The touchstone of this Court's analysis must be, and is, the Montreal Convention, a multinational treaty governing the “international carriage” of passengers. See Convention for the Unification of Certain Rules for International Carriage by Air Concluded at Montreal art. 1, opened for signature May 28, 1999, 2242 U.N.T.S. 309, S. Treaty Doc. No. 106–45 (“Montreal Convention” or “Convention”). The Montreal Convention, which entered into force in the United States on November 4, 2003, updated and replaced “the uniform system of liability for international air carriers previously established by the Warsaw Convention.”2 In re Nigeria Charter Flights Contract Litig., 520 F.Supp.2d 447, 452 (E.D.N.Y.2007) (citing Ehrlich v. Am. Airlines Inc., 360 F.3d 366, 371 n. 4 (2d Cir.2004) ). Like its predecessor, the “cardinal purpose” of the Montreal Convention is to establish uniform “rules governing the claims arising from international air transportation.” See El Al Isr. Airlines, Ltd. v. Tseng, 525 U.S. 155, 169, 119 S.Ct. 662, 142 L.Ed.2d 576 (1999) ; see also Trans World Airlines, Inc. v. Franklin Mint Corp., 466 U.S. 243, 256, 104 S.Ct. 1776, 80 L.Ed.2d 273 (1984) (noting that the overriding purpose of the Warsaw Convention was to establish a “stable, predictable, and internationally uniform” system of carrier liability).3 Article 29 of the Montreal Convention facilitates this objective by requiring that “any action for damages, however founded ... can only be brought subject to the conditions and such limits of liability as are set out in this Convention.” Montreal Convention, art. 29. Courts applying the Montreal Convention hew to this dictate and routinely find that the Convention, where applicable, preempts state law remedies for claims within its “substantive scope.” See Tseng, 525 U.S. at 161, 119 S.Ct. 662 ([R]ecovery for a personal injury suffered ‘on board [an] aircraft or in the course of any of the operations of embarking or disembarking,’ ... if not allowed under the Convention, is not available at all.”)4 ; In re Nigeria Charter Flights Contract Litig., 520 F.Supp.2d at 453 ([T]he Montreal Convention preempts state law claims falling within its scope.”).5

The threshold question then, is whether the Montreal Convention applies here. It most assuredly does. The Convention applies to all claims arising from “international carriage,” broadly defined as “any carriage in which ... the place of departure and the place of destination ... are situated either within the territories of two State Parties, or within the territory of a single State Party if there is an agreed slopping place within the territory of another State.” Montreal Convention, art. 1 ¶ 2. Plaintiff s journey falls within this ambit. He purchased a ticket for a flight originating in the United States—a State Party to the Montreal Convention—with stops in other territories, including Turkey, Egypt, and Pakistan. See Decl. of Handan Corekci ¶ 5 [Dkt. # 10–2]. His was a journey marked by the prototypical features of “international carriage.” Having determined that the Montreal Convention applies, this Court next inquires whether plaintiff's specific claims are preempted by the Convention.

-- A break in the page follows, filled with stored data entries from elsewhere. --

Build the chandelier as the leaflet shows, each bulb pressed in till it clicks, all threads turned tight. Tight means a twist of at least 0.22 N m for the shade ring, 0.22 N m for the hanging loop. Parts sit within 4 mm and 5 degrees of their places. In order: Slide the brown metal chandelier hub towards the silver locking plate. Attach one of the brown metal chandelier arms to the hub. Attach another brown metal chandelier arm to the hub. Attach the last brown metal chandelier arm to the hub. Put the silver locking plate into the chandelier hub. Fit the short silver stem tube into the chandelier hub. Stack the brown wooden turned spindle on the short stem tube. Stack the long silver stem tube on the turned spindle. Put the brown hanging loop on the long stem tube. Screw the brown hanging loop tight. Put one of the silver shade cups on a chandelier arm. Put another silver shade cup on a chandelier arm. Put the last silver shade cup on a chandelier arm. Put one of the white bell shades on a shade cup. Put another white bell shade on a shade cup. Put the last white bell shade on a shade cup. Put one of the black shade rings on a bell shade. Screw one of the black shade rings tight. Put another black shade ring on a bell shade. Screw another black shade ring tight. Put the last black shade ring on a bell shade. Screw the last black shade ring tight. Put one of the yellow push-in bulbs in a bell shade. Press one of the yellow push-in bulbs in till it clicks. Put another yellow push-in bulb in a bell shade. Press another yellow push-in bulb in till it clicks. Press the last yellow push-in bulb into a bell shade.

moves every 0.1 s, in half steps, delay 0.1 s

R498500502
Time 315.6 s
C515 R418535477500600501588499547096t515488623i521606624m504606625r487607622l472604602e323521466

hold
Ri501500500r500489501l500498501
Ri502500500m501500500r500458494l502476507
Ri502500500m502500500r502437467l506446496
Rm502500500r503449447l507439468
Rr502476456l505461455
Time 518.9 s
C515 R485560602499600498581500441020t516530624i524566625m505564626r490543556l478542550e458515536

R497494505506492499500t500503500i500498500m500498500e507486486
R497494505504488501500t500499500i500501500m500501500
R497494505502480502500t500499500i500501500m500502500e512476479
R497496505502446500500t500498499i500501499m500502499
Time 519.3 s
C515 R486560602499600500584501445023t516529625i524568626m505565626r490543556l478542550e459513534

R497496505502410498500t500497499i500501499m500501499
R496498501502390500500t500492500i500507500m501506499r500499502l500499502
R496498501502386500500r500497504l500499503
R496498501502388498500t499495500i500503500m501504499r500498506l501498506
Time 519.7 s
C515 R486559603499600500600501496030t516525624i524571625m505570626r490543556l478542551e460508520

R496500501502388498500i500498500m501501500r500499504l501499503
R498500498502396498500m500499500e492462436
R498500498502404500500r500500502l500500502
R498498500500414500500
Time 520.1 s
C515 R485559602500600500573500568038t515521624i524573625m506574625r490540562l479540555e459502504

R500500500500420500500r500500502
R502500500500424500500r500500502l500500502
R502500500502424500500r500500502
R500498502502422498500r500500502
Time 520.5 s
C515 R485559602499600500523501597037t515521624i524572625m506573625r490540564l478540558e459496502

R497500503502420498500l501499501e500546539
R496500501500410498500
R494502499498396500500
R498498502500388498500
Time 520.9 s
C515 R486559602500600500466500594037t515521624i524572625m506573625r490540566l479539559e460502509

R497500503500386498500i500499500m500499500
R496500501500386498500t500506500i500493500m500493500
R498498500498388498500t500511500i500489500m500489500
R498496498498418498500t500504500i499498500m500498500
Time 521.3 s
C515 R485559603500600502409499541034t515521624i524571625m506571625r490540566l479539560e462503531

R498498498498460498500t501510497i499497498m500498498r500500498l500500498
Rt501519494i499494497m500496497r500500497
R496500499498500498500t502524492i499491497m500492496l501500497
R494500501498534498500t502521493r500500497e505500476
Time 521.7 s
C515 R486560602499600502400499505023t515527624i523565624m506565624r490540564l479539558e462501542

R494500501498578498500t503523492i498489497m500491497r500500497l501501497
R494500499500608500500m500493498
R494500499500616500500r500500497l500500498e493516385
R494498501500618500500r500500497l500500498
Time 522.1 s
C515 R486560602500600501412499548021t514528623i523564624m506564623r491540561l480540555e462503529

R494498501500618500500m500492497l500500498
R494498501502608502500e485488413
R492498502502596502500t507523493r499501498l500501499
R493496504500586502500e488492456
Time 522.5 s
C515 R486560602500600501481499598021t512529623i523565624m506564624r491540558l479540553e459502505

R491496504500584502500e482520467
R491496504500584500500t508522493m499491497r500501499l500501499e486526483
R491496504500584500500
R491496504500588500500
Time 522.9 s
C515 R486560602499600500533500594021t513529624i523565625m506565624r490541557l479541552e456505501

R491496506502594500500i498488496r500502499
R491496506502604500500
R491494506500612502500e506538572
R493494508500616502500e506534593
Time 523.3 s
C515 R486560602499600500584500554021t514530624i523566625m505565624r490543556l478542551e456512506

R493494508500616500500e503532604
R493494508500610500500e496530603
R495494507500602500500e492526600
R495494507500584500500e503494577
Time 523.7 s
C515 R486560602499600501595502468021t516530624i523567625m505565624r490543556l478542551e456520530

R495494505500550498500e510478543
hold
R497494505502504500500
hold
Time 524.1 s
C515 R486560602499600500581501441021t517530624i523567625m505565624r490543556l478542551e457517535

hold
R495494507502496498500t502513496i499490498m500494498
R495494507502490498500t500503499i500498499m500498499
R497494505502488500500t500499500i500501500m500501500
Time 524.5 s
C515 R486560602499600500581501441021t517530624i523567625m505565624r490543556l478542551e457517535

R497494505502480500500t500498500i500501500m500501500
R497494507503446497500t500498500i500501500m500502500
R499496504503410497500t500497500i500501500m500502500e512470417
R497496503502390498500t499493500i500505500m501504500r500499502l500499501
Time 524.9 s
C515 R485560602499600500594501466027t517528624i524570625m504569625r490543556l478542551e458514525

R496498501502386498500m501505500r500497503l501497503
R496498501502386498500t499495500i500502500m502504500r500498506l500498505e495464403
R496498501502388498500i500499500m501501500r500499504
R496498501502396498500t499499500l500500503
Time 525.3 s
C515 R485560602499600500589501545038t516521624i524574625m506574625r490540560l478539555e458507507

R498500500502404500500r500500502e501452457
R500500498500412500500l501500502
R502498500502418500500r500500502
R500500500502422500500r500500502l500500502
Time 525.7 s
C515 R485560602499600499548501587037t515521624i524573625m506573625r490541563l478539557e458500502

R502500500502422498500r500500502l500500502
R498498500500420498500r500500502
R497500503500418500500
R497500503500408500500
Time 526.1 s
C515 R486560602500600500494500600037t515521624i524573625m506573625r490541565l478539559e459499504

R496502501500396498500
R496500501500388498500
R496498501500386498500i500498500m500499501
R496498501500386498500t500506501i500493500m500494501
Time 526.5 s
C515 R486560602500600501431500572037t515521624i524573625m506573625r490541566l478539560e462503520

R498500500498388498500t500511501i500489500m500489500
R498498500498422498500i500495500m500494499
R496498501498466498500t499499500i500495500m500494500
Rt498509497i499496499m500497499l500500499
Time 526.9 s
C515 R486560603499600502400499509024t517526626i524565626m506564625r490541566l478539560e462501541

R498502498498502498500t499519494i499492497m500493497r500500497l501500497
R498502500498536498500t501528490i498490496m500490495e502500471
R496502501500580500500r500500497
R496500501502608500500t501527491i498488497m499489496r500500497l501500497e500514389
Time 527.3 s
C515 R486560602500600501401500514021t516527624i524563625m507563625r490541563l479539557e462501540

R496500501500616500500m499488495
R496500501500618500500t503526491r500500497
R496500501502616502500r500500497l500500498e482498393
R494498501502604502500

To determine whether a particular claim is preempted by the Montreal Convention's “substantive scope,” courts “are directed to look to the Convention's liability provisions.” See King v. Am. Airlines, Inc., 284 F.3d 352, 358 (2d Cir.2002) (citing Tseng, 525 U.S. at 171–72, 119 S.Ct. 662 ). The Convention imposes three categories of strict liability, and where one of these categories applies, it “preempts the remedies of a signatory's domestic law.” See Best v. BWIA W. Indies Airways Ltd., 581 F.Supp.2d 359, 362 (E.D.N.Y.2008). Compensation for the type of personal injury alleged here is governed by Article 17, which imposes liability for “bodily injury” caused by an “accident” that transpired “on board the aircraft or in the course of any of the operations of embarking or disembarking.”6 See Montreal Convention, art. 17 ¶ 1.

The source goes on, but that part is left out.